Testing in Dotty

Running all tests in Dotty is as simple as:

$ sbt test

There are currently several forms of tests in Dotty. These can be split into two categories:

Unit tests

These tests can be found in <sub-project>/test and are used to check functionality of specific parts of the codebase in isolation e.g: parsing, scanning and message errors.

Running a single unit test class from sbt is as simple as:

> testOnly absolute.path.to.TestClass

You can further restrict the executed tests to a subset of TestClass methods as follows:

> testOnly absolute.path.to.TestClass -- *methodName

Integration tests

These tests are Scala source files expected to compile with Dotty (pos tests), along with their expected output (run tests) or errors (neg tests).

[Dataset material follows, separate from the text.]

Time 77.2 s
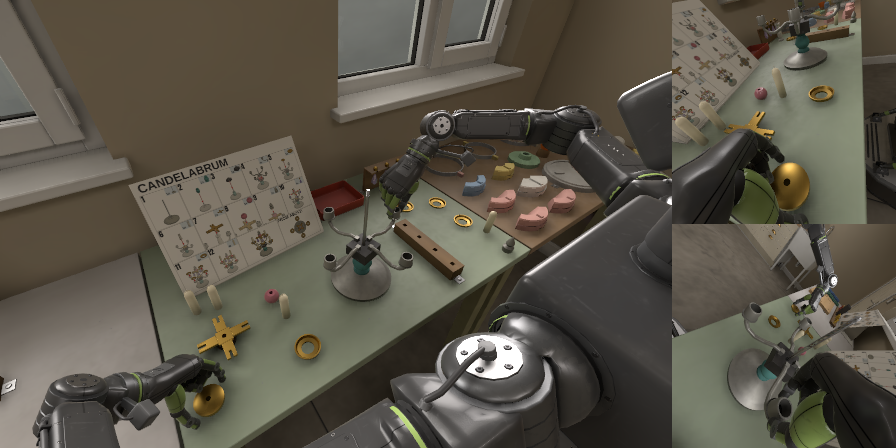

All of these tests are contained in the ./tests/* directories.

scala-partest

Historically these tests needed a structure which was generated by running the unit tests, and then that structure was in turn used by scala-partest to run compilation tests in parallel.

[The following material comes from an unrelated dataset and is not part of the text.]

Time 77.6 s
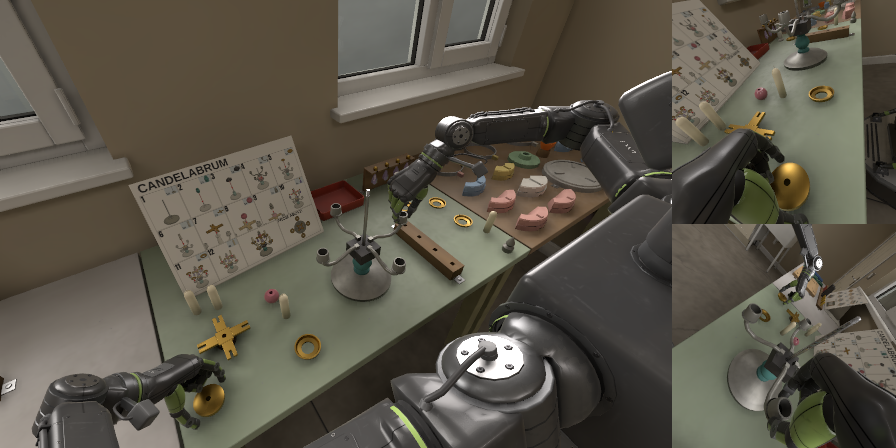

This test suite can still be used (and is currently a part of the CI to check that it has the same outcome as the new test suite). It is invoked from sbt by running one of the following commands:

> partest-only-no-bootstrap
> partest-only
> partest
  • partest-only-no-bootstrap will only run the integration tests
  • partest-only will bootstrap the compiler and run the integration tests
  • partest will bootstrap the compiler, run the unit tests and then the integration tests

dotty parallel test suite

The new test suite will soon become the standard integration test runner. It has several advantages over the old implementation:

  • integrates with JUnit, without the need for setup
  • reuses the same VM for compilation
  • allows filtering of tests
  • runs much faster (almost 2x)

Currently to run these tests you need to invoke from sbt:

> testOnly dotty.tools.dotc.CompilationTests

This might be aliased in the future. It is also possible to run tests filtered by using:

> filterTest .*i2147.scala

This will run both the test ./tests/pos/i2147.scala and ./tests/partest-test/i2147.scala since both of these match the given regular expression. This also means that you could run filterTest .* to run all integration tests.